The Clinical Classification Software (CCS) categorizes ICD-9 coded diagnoses into clinically meaningful groups. The categorization was developed by the Agency for Healthcare Research and Quality (AHRQ). More detail can be found on the AHRQ website: https://www.hcup-us.ahrq.gov/tools_software.jsp

This folder contains:

* `ccs_dx.sql` - Creates two tables: `ccs_single_level_dx` and `ccs_multi_level_dx`. These two tables are loaded from `ccs_single_level_dx.csv.gz` and `ccs_multi_level_dx.csv.gz`. Note that the script assumes you are using PostgreSQL v9.4 or later, and you must execute the script from this directory.
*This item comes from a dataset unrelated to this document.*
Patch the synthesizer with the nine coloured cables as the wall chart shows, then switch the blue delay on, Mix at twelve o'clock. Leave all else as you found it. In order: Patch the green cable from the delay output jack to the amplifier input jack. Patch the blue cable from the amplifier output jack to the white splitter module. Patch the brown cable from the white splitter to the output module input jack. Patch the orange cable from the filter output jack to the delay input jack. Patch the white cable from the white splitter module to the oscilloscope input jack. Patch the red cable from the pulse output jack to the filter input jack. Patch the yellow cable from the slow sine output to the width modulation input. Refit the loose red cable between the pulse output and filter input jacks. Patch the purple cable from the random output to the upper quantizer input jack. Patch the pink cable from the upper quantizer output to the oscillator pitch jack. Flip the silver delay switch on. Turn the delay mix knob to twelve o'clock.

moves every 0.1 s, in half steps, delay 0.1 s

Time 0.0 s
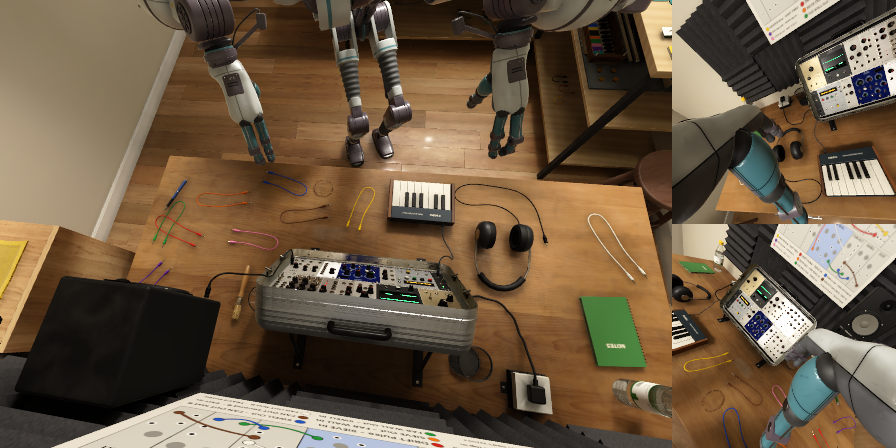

## Creation of the ccs_multi_level file

Download the original file from CCS: 

```
wget https://www.hcup-us.ahrq.gov/toolssoftware/ccs/Multi_Level_CCS_2015.zip
```

Unzip to a folder.

```
unzip Multi_Level_CCS_2015.zip
```

Use Python to convert all apostrophes in `ccs_multi_dx_tool_2015.csv` into double quotes (the file mixed apostrophes/double quotes as field encapsulators):

```python
import pandas as pd
df = pd.read_csv('ccs_multi_dx_tool_2015.csv.gz')
# remove apostrophes from header names and relabel
df.rename(columns={"'ICD-9-CM CODE'": "icd9_code", "'CCS LVL 1'": "ccs_level1", "'CCS LVL 1 LABEL'": "ccs_group1", "'CCS LVL 2'": "ccs_level2", "'CCS LVL 2 LABEL'": "ccs_group2", "'CCS LVL 3'": "ccs_level3", "'CCS LVL 3 LABEL'": "ccs_group3", "'CCS LVL 4'": "ccs_level4", "'CCS LVL 4 LABEL'": "ccs_group4", }, inplace=True)

def remove_surrounding_apostrophes(x):
    if x[0] == "'":
        x = x[1:]
    if x[-1] == "'":
        x = x[:-1]
    return x

for c in df.columns:
    df[c] = df[c].map(remove_surrounding_apostrophes)
    idxRemove = df[c].str.strip() == ''
    if idxRemove.any():
        df.loc[idxRemove, c] = None

# write to file
df.to_csv('ccs_multi_dx.csv.gz', index=False, compression='gzip')
```

(above run with Python 3.7 and pandas 0.23.2).

Now the SQL script can be run (`ccs_dx.sql`). The `ccs_multi_dx.csv.gz` file generated by this process is available in the repo, so the above process is just for documentation, and does not necessarily have to be re-run.